For older helicopters that use engines with less power, an engine failure may mean the helicopter is unable to fly away or maintain level cruise flight. These are known as Cat B helicopters. A Cat B helicopter can act very much like a single-engine helicopter in that it will be heading to the ground, albeit at a much slower rate. This allows for more options on making it to a clear touchdown area.
The old 1980’s Sikorsky S76A that I used to fly as an Air Ambulance was a Cat B aircraft and when it was hot in the middle of summer there was not a chance that thing would fly away on a single engine! It was so underpowered! When it was replaced with the AW139 that really changed the operation!
That A model had 2x 650Hp engines lifting a 10,500lb airframe, compared to the latest S76D that has 2x 1,050Hp engines lifting an 11,700lb helicopter! Evolution is a beautiful thing!
Single Engine Helicopters
Well, this is where the action happens! When you only have one power plant (also commonly referred to as a ‘Donkey’) keeping the helicopter airborne and it stops, there is only one direction you are heading, and that is down!
During Normal, Powered Flight, the engine is driving the main transmission. The transmission rotates the main and tail rotor systems via driveshafts. To lift the helicopter off the ground the pilot increases the pitch angle on all the main rotor blades at the same time using a control lever called the Collective. This increase in Pitch on the main rotor blades forces air downwards to lift the helicopter off the ground.
Once the Lift being produced by the main rotor system is greater than the weight of the aircraft, the helicopter will begin to ascend. However, as the blade pitch increases on each main rotor blade, the Drag each blade creates also increases.
Think of it like sticking your hand out of a moving car window when driving down the highway. When your palm is parallel to the ground your hand stays put. As you turn your palm upwards, the air being deflected by your hand pushes your arm upwards, also the Drag created by your palm now wants to pull your arm rearwards.
To overcome this Drag on the main rotor system of the helicopter, the engine automatically increases power to maintain the rotor system turning at the same RPM as the Collective is raised by the pilot. If the engine didn’t increase power to overcome the Drag, the Drag would begin to slow the RPM of the main rotor – Not good!
During Non-Powered Flight, the helicopter will begin to descend due to gravity because the Lift being produced is less than the Weight of the helicopter. The engine is no longer turning the main transmission and the only way to maintain the main rotor system RPM is to use airflow.
It is the main rotor system turning as a whole that acts like a wing to keep the helicopter airborne.
This is where the hand out of the car window analogy kicks in.

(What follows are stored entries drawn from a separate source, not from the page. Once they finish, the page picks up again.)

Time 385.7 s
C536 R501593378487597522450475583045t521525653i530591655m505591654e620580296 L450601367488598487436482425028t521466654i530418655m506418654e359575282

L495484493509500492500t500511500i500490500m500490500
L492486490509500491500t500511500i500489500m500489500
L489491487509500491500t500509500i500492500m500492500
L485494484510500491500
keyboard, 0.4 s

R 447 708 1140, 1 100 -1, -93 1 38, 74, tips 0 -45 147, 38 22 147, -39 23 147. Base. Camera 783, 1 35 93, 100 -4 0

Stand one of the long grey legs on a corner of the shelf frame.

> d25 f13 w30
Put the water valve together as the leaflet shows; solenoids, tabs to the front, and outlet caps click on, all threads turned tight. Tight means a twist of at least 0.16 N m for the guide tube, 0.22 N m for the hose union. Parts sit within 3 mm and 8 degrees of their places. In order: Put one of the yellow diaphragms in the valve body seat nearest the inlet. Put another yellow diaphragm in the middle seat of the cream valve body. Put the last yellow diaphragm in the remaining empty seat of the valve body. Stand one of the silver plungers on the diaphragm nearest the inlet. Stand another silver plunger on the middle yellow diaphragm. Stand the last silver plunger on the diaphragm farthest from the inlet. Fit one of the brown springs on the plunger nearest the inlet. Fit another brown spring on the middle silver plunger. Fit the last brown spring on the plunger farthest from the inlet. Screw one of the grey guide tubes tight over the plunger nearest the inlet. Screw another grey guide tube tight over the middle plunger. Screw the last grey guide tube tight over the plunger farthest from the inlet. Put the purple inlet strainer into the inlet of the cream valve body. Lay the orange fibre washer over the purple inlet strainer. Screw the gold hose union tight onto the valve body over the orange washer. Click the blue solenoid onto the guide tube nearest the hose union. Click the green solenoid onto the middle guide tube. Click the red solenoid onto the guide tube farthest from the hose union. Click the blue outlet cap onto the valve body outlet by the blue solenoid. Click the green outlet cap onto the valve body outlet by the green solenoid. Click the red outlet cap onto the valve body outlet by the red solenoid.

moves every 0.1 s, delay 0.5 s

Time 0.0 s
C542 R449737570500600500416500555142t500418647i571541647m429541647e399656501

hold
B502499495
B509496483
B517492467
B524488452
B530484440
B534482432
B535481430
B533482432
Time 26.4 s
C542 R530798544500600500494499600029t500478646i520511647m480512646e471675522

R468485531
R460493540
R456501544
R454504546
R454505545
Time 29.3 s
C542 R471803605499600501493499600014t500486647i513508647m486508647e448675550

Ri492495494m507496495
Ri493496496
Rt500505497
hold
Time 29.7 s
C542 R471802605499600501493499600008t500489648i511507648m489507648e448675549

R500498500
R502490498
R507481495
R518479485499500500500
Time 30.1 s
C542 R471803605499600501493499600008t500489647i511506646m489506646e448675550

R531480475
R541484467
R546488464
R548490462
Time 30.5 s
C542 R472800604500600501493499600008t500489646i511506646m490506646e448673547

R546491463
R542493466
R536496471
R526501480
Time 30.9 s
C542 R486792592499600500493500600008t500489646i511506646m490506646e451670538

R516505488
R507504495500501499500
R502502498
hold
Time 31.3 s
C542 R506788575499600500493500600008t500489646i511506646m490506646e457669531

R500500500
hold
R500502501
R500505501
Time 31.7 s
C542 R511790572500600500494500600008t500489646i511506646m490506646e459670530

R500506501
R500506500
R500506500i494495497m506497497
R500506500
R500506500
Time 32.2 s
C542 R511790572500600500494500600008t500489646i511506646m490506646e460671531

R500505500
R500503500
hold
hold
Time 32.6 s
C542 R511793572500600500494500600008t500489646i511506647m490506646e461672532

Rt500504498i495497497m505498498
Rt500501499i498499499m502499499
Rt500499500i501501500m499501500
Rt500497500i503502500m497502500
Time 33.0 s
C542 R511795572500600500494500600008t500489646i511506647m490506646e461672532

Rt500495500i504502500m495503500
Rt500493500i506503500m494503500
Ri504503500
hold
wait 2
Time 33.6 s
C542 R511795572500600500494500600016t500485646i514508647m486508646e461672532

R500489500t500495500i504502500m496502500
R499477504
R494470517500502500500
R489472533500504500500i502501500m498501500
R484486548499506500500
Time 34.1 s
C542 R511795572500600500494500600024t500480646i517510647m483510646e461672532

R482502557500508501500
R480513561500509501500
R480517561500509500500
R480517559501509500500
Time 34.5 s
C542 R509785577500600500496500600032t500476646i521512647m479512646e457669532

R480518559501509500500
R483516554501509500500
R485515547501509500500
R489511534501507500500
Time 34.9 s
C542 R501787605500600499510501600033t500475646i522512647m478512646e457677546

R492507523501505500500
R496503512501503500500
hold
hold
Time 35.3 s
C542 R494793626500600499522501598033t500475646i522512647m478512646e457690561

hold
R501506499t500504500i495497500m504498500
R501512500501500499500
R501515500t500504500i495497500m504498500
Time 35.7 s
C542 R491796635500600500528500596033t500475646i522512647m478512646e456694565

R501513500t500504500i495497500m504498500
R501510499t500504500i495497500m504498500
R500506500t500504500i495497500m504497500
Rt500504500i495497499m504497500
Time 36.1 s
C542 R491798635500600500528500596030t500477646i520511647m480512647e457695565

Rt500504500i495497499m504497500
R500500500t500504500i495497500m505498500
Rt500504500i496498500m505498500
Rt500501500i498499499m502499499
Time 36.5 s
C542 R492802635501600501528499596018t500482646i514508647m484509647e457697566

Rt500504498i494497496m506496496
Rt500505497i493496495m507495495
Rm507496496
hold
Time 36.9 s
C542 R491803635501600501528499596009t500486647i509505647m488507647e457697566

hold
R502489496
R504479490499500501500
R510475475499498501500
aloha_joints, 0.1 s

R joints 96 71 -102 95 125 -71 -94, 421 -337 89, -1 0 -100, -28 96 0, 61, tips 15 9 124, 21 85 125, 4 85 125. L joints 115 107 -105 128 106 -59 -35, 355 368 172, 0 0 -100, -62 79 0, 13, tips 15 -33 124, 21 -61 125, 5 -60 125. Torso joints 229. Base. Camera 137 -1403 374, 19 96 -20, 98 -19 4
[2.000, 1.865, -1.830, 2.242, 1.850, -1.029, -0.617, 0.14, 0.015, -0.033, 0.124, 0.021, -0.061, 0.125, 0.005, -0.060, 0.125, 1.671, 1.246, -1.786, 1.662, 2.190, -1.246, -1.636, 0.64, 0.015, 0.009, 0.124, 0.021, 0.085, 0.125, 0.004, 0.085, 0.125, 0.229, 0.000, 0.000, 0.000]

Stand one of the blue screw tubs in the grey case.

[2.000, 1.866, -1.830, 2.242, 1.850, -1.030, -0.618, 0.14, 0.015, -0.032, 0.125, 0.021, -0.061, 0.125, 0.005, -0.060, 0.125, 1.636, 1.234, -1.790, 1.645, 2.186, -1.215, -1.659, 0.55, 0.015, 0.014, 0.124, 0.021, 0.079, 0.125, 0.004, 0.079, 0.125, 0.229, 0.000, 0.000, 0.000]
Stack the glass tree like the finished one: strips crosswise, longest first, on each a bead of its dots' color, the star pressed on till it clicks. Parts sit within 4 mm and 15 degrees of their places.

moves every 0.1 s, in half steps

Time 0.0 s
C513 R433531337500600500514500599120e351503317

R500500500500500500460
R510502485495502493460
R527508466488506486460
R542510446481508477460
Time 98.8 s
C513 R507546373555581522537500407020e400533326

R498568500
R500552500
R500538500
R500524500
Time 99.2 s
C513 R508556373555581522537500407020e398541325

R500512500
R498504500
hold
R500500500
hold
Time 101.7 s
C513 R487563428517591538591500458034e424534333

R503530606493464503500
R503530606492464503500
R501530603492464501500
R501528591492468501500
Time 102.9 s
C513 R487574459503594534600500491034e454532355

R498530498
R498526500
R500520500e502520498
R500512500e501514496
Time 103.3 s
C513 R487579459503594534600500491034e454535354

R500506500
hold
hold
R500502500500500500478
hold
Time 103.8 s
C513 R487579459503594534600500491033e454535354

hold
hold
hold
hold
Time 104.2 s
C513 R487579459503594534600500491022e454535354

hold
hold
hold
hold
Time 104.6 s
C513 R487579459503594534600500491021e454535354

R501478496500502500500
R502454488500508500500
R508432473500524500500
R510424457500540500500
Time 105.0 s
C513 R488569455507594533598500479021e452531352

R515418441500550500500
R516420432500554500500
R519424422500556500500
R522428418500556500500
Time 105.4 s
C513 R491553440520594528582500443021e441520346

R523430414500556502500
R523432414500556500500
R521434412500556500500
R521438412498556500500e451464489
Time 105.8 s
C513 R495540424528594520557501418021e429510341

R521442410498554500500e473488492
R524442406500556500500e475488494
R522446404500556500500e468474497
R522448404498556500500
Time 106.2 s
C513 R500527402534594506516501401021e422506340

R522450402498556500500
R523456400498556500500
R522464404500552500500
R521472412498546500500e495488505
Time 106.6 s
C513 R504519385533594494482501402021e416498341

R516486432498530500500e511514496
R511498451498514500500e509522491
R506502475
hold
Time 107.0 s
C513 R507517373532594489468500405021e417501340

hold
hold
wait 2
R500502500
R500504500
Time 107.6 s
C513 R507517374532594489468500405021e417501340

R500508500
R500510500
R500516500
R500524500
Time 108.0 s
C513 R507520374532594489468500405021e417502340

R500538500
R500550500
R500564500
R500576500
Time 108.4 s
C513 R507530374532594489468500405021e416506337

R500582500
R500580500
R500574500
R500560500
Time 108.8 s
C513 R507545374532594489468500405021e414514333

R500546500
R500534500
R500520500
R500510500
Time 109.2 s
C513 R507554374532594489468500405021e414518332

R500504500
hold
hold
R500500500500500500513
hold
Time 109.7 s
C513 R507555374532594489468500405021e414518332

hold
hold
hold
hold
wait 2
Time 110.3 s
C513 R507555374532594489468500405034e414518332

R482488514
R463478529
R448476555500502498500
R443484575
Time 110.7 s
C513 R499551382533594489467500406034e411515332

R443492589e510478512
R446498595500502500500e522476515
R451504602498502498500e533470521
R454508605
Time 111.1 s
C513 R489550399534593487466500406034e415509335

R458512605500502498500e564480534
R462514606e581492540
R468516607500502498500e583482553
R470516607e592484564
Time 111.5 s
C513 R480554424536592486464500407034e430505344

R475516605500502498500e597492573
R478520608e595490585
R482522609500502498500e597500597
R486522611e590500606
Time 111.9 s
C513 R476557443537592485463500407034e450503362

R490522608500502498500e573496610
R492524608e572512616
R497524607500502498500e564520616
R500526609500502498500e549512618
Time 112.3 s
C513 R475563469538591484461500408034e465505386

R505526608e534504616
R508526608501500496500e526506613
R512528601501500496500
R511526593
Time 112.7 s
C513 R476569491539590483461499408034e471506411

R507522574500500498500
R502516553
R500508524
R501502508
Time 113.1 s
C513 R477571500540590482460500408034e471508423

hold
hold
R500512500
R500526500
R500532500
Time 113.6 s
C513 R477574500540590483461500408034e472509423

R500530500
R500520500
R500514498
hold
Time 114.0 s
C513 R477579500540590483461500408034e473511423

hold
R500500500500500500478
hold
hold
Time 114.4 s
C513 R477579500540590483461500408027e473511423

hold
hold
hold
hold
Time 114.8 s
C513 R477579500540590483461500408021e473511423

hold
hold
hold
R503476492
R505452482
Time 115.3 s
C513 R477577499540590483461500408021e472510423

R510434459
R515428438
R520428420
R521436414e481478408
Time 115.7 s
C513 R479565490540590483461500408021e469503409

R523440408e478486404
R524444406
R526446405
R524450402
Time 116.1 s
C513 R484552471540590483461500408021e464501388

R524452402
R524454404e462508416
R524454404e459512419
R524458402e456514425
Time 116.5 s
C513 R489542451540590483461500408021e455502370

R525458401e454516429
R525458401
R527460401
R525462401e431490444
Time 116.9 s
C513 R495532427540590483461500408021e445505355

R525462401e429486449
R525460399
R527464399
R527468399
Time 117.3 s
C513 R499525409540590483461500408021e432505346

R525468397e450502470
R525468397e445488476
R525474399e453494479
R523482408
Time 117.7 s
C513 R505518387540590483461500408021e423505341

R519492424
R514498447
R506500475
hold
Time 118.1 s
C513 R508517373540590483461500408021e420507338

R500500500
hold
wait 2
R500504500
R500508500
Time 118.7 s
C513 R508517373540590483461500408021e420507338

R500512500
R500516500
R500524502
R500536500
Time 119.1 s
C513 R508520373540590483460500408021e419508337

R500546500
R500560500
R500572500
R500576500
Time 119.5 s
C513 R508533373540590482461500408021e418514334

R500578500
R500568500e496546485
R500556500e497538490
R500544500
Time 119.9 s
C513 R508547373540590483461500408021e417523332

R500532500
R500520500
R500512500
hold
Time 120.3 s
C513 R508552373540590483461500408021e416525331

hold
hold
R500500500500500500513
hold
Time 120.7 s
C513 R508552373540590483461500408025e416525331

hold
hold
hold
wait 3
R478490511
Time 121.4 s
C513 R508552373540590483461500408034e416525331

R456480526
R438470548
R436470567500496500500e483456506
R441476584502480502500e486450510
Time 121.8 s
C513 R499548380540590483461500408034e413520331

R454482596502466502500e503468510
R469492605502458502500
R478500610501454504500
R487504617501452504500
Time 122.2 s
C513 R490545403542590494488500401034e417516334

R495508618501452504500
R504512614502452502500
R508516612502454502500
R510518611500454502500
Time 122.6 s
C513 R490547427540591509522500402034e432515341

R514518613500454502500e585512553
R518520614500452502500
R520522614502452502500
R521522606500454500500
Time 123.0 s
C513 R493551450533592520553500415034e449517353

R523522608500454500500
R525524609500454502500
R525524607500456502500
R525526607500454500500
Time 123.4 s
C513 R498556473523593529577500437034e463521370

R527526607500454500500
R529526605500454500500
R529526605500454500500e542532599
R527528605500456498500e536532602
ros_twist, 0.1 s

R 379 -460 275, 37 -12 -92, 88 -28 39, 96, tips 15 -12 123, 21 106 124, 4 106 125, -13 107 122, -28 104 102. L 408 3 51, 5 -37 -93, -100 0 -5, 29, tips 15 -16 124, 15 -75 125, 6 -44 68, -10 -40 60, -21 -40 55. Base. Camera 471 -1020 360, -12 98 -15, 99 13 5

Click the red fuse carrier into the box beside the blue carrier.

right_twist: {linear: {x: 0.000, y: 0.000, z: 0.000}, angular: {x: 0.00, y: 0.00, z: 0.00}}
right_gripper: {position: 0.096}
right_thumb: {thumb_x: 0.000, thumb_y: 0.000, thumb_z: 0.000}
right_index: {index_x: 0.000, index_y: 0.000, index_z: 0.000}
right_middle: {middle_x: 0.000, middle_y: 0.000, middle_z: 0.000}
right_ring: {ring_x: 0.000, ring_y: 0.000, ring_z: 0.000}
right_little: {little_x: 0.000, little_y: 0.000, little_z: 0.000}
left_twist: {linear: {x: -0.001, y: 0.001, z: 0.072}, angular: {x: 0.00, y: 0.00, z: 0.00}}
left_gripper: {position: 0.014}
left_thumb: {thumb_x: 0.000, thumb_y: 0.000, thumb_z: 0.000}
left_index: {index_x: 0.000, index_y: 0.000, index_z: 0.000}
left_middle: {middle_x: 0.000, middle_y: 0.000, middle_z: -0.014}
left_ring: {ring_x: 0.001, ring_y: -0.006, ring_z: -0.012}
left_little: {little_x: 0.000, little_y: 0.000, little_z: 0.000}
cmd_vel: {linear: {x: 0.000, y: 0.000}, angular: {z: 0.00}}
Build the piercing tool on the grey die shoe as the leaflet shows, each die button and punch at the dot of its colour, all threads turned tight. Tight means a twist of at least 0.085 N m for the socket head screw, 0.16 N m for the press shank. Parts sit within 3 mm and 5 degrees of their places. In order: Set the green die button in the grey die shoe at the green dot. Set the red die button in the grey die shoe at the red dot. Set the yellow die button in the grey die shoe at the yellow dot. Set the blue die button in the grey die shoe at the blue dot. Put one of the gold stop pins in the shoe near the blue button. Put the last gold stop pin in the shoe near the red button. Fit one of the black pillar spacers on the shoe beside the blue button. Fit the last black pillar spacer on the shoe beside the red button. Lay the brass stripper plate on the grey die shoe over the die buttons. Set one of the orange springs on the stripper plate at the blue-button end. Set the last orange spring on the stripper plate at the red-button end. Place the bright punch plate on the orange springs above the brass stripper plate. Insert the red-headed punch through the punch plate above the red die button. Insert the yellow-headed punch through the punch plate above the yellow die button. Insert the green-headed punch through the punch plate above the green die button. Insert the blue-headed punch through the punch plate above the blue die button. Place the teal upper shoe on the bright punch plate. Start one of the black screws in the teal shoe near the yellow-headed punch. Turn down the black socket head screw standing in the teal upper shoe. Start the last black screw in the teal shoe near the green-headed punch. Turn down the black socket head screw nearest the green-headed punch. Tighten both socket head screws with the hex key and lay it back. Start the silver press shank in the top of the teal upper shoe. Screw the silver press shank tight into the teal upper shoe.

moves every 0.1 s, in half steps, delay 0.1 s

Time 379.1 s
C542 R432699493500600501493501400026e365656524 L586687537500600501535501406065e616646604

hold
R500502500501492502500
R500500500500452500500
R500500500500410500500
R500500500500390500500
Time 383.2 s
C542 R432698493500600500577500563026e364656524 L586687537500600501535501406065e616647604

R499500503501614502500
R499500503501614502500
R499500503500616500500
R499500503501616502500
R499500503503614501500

As the helicopter begins to descend, it has air flowing up from below (Wind in your face while on a bike). It is this airflow that is used to turn each main rotorblade. This is known as Autorotation.
What is Autorotation?
Autorotation uses the up-flowing air created by the descending helicopter to apply a force to each main rotor blade to keep the main rotor system turning and storing potential energy (Think wind turbine). To land, this stored energy is used to increase the main rotor RPM to create enough lift at touchdown to cushion the landing.
All helicopters are equipped with a device called a Freewheel Unit. This acts like a one-way bearing. When the helicopter is being powered by the engine the freewheeling unit transfers the power from the engine to the transmission.
When the engine stops, this one-way bearing automatically disengages the engine from the transmission to allow the main rotor system to turn freely – hence ‘Freewheel Unit’. Withought this device a helicopter would become a rock and plummet to the ground.
To complete a successful landing when a helicopter engine fails there are a series of steps that have to begin the second an engine fails in a single-engine helicopter:
Step 1: Enter Autorotation
When the engine fails the pilot will be alerted by:
- Sudden decrease in engine noise
- Yaw of the aircraft nose – Direction will depend on which way the main rotor turns
- Drop of the nose of the helicopter
- Warning lights for loss of Engine Oil Pressure and loss of Electrical Generator
- Drop in readings on gauges for engine power/tempearture/speed/oil pressure/voltage – Aircraft specific
To enter autorotation the pilot will:
- Control yaw with the Pedals
- Pull aft on the Cyclic to set the helicopters attitude for autorotation airspeed – Usually around 50-70 knots
- Lower the Collective to reduce the Pitch on all the main rotor blades
By reducing the Pitch on the main rotor blades this reduces the Drag each one creates. Remember from earlier, the engine power is needed to overcome the Drag. Now that there is no engine powering the main rotor system, if the pilot does not remove the Drag by lowering the Collective, thus reducing the Pitch Angle of each main rotor blade the main rotor system RPM would rapidly fall and the remaining lift being produced would decay, turning to the helicopter into a rock.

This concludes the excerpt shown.